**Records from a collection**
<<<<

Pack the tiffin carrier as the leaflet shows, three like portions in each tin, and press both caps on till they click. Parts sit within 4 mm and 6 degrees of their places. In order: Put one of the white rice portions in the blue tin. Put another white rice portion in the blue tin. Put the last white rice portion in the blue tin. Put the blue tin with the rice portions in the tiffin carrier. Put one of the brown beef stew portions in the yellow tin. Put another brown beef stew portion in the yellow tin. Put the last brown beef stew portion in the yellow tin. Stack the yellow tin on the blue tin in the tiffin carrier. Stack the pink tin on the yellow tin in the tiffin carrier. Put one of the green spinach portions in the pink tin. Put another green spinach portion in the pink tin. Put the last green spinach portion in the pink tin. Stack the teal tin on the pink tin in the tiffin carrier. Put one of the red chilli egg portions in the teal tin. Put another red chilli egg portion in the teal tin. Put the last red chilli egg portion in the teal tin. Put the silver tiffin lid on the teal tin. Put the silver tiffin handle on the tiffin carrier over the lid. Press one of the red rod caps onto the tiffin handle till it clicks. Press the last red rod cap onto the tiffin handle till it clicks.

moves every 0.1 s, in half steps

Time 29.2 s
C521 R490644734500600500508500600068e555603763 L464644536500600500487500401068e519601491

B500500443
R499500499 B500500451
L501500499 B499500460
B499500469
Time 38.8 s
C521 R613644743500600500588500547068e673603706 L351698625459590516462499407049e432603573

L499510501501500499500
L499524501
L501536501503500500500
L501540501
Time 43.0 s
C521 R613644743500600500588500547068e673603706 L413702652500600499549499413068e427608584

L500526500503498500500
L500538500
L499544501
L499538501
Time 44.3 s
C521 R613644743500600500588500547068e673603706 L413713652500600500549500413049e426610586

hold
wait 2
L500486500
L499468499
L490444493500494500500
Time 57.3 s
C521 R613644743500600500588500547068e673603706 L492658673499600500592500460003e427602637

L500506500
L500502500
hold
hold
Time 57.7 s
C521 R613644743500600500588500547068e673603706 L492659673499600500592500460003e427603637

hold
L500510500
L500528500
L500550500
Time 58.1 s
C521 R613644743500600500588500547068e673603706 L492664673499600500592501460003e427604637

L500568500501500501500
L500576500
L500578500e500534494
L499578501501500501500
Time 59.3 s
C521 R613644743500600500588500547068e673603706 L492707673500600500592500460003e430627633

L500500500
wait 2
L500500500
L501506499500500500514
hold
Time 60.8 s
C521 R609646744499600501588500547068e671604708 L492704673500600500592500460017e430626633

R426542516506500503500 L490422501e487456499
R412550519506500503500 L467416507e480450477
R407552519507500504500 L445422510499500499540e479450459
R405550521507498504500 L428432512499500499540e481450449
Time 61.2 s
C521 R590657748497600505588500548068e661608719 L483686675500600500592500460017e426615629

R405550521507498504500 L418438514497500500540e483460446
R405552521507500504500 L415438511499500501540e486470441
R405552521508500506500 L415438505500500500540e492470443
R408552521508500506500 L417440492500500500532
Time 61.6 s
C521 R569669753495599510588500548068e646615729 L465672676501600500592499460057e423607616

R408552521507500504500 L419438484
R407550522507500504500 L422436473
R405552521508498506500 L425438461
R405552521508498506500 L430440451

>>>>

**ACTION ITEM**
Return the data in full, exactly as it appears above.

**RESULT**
Pack the tiffin carrier as the leaflet shows, three like portions in each tin, and press both caps on till they click. Parts sit within 4 mm and 6 degrees of their places. In order: Put one of the white rice portions in the blue tin. Put another white rice portion in the blue tin. Put the last white rice portion in the blue tin. Put the blue tin with the rice portions in the tiffin carrier. Put one of the brown beef stew portions in the yellow tin. Put another brown beef stew portion in the yellow tin. Put the last brown beef stew portion in the yellow tin. Stack the yellow tin on the blue tin in the tiffin carrier. Stack the pink tin on the yellow tin in the tiffin carrier. Put one of the green spinach portions in the pink tin. Put another green spinach portion in the pink tin. Put the last green spinach portion in the pink tin. Stack the teal tin on the pink tin in the tiffin carrier. Put one of the red chilli egg portions in the teal tin. Put another red chilli egg portion in the teal tin. Put the last red chilli egg portion in the teal tin. Put the silver tiffin lid on the teal tin. Put the silver tiffin handle on the tiffin carrier over the lid. Press one of the red rod caps onto the tiffin handle till it clicks. Press the last red rod cap onto the tiffin handle till it clicks.

moves every 0.1 s, in half steps

Time 29.2 s
C521 R490644734500600500508500600068e555603763 L464644536500600500487500401068e519601491

B500500443
R499500499 B500500451
L501500499 B499500460
B499500469
Time 38.8 s
C521 R613644743500600500588500547068e673603706 L351698625459590516462499407049e432603573

L499510501501500499500
L499524501
L501536501503500500500
L501540501
Time 43.0 s
C521 R613644743500600500588500547068e673603706 L413702652500600499549499413068e427608584

L500526500503498500500
L500538500
L499544501
L499538501
Time 44.3 s
C521 R613644743500600500588500547068e673603706 L413713652500600500549500413049e426610586

hold
wait 2
L500486500
L499468499
L490444493500494500500
Time 57.3 s
C521 R613644743500600500588500547068e673603706 L492658673499600500592500460003e427602637

L500506500
L500502500
hold
hold
Time 57.7 s
C521 R613644743500600500588500547068e673603706 L492659673499600500592500460003e427603637

hold
L500510500
L500528500
L500550500
Time 58.1 s
C521 R613644743500600500588500547068e673603706 L492664673499600500592501460003e427604637

L500568500501500501500
L500576500
L500578500e500534494
L499578501501500501500
Time 59.3 s
C521 R613644743500600500588500547068e673603706 L492707673500600500592500460003e430627633

L500500500
wait 2
L500500500
L501506499500500500514
hold
Time 60.8 s
C521 R609646744499600501588500547068e671604708 L492704673500600500592500460017e430626633

R426542516506500503500 L490422501e487456499
R412550519506500503500 L467416507e480450477
R407552519507500504500 L445422510499500499540e479450459
R405550521507498504500 L428432512499500499540e481450449
Time 61.2 s
C521 R590657748497600505588500548068e661608719 L483686675500600500592500460017e426615629

R405550521507498504500 L418438514497500500540e483460446
R405552521507500504500 L415438511499500501540e486470441
R405552521508500506500 L415438505500500500540e492470443
R408552521508500506500 L417440492500500500532
Time 61.6 s
C521 R569669753495599510588500548068e646615729 L465672676501600500592499460057e423607616

R408552521507500504500 L419438484
R407550522507500504500 L422436473
R405552521508498506500 L425438461
R405552521508498506500 L430440451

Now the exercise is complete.